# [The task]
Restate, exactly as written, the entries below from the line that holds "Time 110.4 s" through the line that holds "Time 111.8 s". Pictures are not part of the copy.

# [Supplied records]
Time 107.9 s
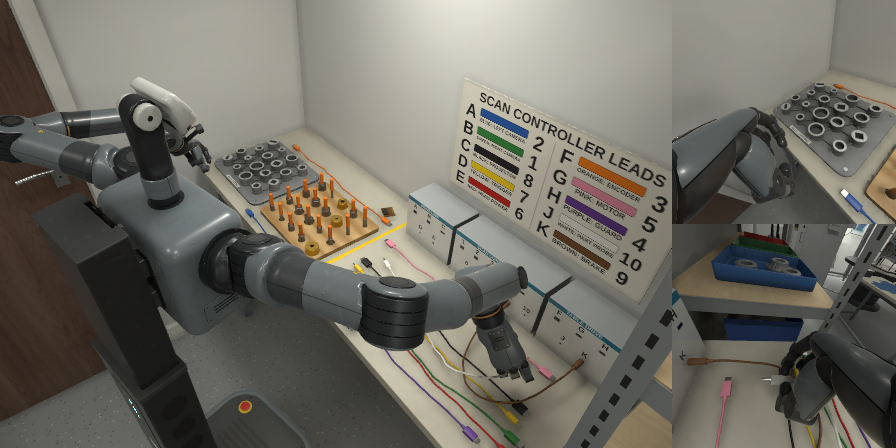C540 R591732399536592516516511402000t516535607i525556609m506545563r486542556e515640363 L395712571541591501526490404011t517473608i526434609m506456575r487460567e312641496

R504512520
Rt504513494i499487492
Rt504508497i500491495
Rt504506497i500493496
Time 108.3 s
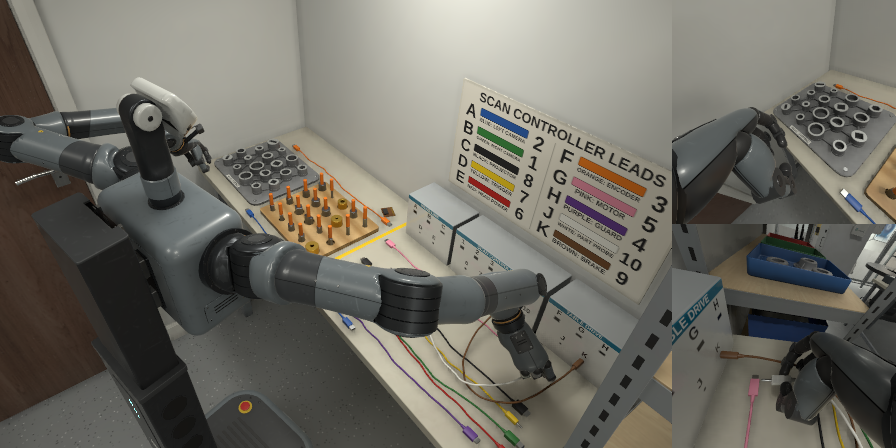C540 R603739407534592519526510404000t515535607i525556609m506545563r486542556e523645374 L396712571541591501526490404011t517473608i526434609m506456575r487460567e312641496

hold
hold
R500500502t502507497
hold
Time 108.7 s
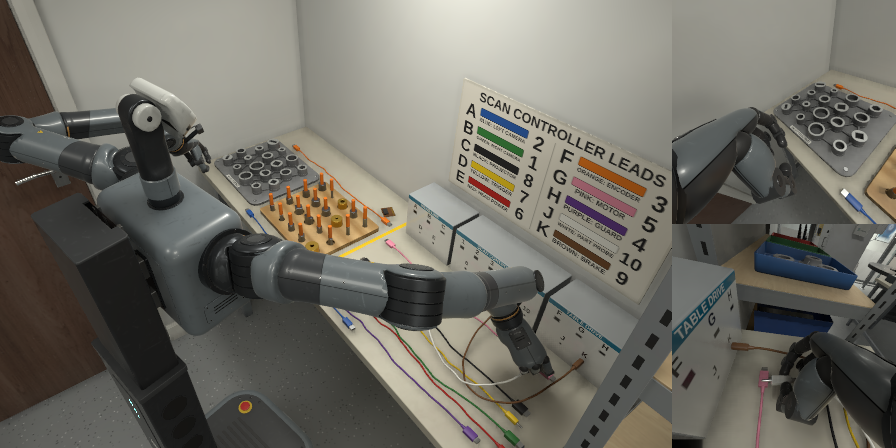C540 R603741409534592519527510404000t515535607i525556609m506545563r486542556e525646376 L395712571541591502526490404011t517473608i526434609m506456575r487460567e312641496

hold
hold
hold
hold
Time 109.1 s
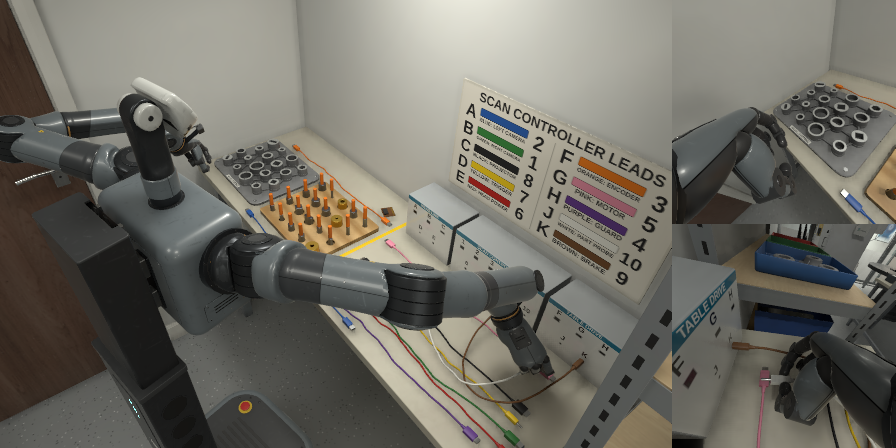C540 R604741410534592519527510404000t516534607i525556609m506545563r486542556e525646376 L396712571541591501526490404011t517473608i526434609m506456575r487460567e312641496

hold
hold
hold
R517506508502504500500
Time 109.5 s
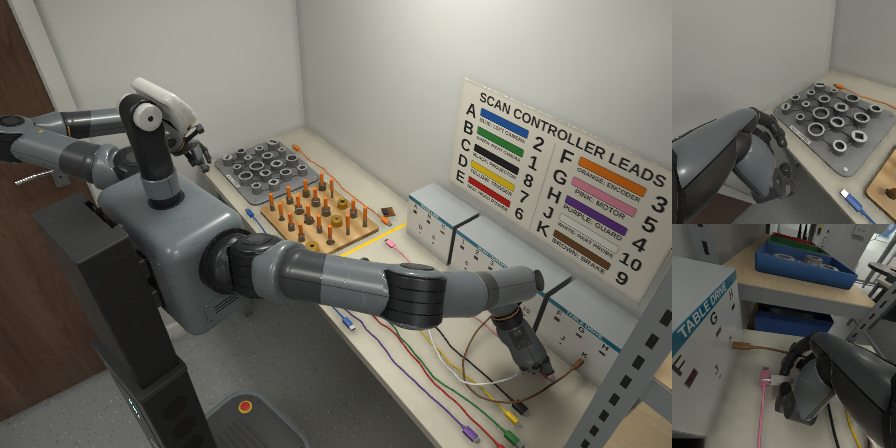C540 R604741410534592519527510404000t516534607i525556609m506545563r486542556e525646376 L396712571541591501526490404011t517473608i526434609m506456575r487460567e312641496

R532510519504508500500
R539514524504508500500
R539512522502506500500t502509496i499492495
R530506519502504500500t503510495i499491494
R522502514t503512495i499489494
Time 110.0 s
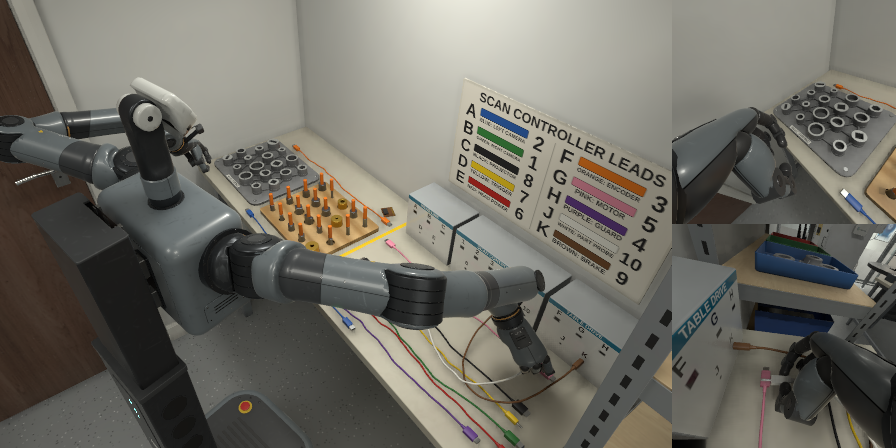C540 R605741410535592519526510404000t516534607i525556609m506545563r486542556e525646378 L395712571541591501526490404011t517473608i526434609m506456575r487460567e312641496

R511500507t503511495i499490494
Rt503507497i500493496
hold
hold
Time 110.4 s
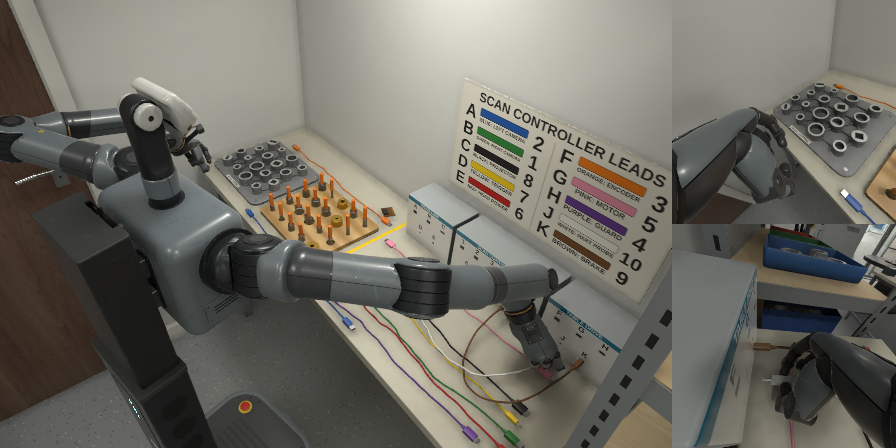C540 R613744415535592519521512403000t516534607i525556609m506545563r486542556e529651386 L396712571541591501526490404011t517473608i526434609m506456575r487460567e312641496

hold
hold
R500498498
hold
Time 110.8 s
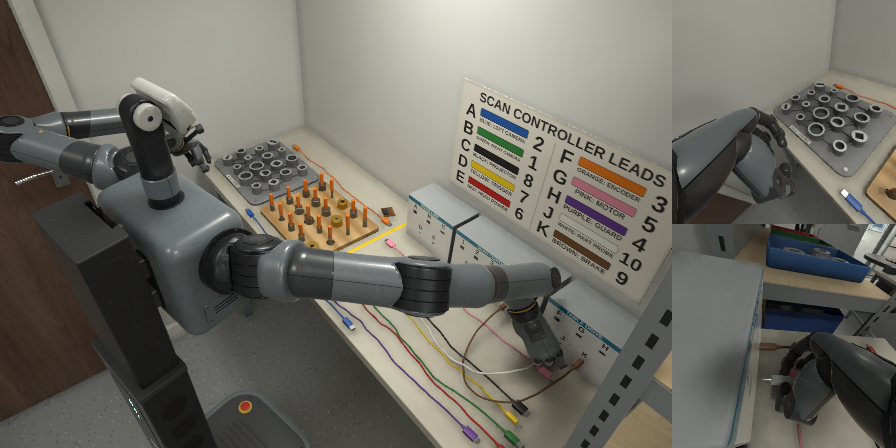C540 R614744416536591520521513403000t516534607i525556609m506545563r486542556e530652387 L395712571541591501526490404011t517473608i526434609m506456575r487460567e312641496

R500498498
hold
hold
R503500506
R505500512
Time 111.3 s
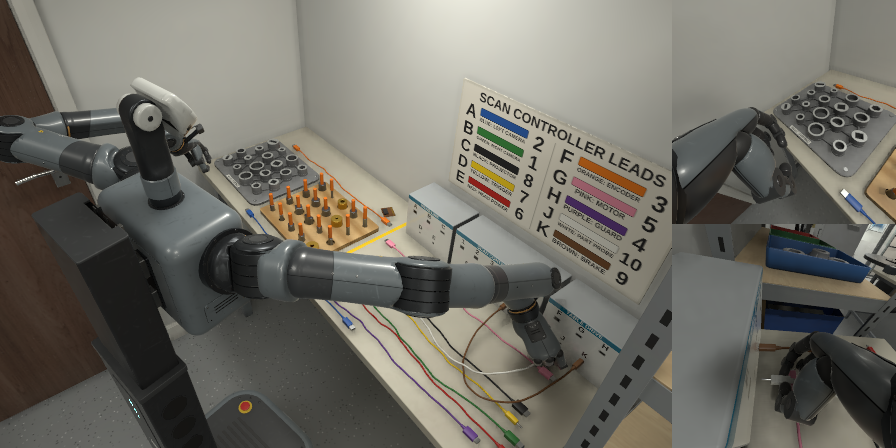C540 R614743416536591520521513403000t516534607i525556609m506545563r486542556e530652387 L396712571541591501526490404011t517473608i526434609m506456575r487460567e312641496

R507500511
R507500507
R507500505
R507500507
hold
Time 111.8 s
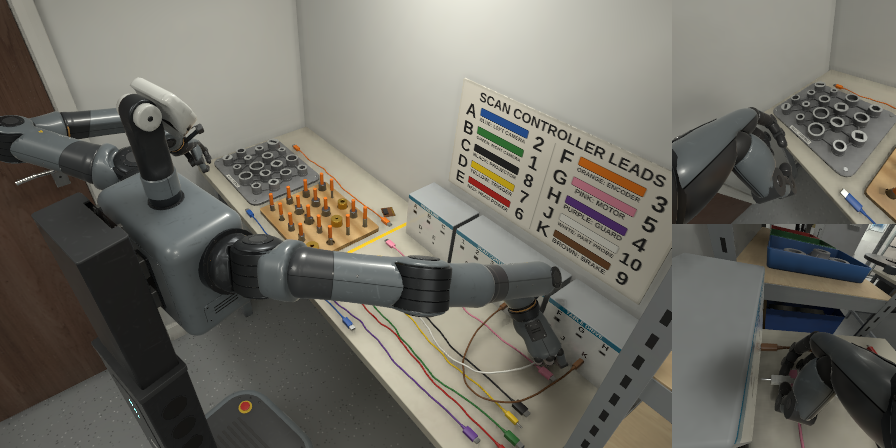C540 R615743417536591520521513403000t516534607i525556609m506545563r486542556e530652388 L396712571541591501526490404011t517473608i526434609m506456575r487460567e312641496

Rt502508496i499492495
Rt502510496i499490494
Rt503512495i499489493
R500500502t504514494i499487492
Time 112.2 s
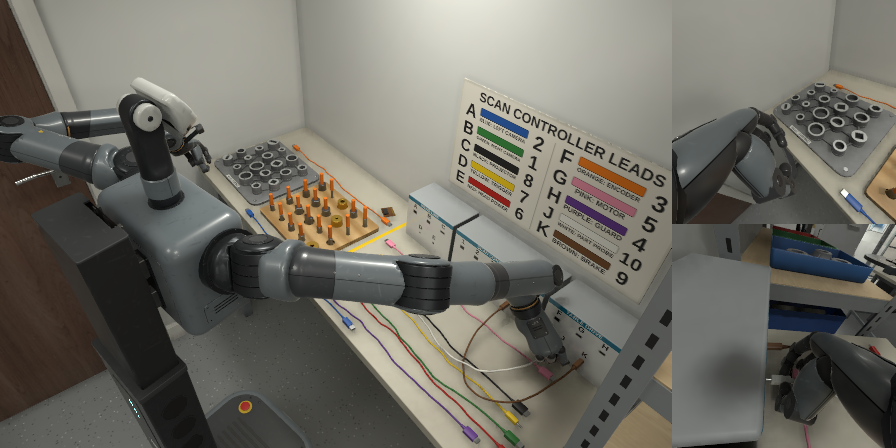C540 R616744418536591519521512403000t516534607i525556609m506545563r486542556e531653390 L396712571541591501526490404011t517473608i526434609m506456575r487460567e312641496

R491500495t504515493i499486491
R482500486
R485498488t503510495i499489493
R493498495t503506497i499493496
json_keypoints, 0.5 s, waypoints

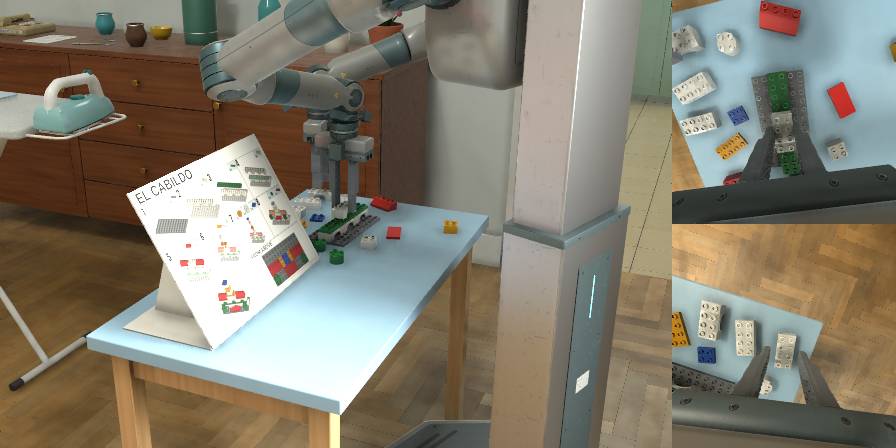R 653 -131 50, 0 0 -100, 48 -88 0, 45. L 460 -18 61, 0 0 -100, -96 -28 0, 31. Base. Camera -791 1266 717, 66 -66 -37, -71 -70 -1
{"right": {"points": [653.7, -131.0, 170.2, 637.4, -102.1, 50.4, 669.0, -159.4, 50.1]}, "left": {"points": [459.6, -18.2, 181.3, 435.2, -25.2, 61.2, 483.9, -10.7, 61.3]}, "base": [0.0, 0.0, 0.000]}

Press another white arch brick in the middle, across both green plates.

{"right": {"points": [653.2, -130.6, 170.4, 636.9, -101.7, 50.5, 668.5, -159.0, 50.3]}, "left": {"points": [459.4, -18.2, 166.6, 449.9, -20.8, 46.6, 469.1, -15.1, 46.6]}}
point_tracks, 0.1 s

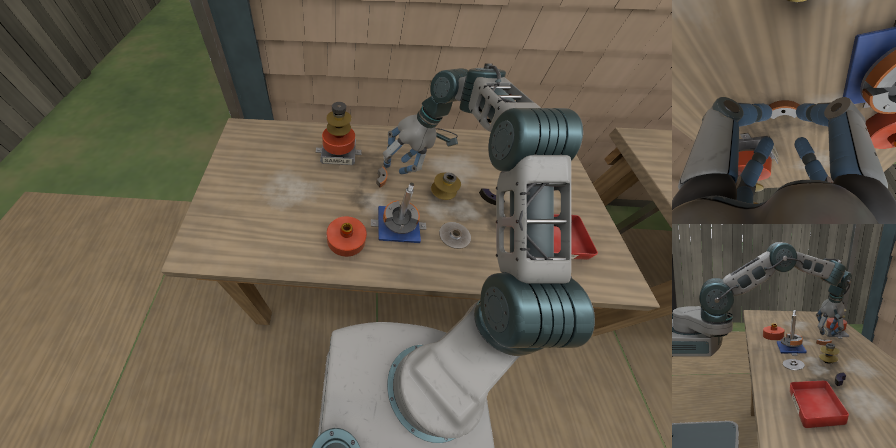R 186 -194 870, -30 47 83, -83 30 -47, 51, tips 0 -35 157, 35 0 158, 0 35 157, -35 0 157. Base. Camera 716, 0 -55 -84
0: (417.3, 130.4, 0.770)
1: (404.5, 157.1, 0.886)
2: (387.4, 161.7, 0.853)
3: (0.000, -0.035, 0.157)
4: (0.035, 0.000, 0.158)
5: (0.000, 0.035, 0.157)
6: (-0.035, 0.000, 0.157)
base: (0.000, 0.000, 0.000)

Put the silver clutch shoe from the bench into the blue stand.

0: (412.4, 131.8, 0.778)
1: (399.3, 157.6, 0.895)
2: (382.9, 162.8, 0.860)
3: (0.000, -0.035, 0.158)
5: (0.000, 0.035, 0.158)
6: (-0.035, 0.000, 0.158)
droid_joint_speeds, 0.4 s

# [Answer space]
Time 110.4 s
C540 R613744415535592519521512403000t516534607i525556609m506545563r486542556e529651386 L396712571541591501526490404011t517473608i526434609m506456575r487460567e312641496

hold
hold
R500498498
hold
Time 110.8 s
C540 R614744416536591520521513403000t516534607i525556609m506545563r486542556e530652387 L395712571541591501526490404011t517473608i526434609m506456575r487460567e312641496

R500498498
hold
hold
R503500506
R505500512
Time 111.3 s
C540 R614743416536591520521513403000t516534607i525556609m506545563r486542556e530652387 L396712571541591501526490404011t517473608i526434609m506456575r487460567e312641496

R507500511
R507500507
R507500505
R507500507
hold
Time 111.8 s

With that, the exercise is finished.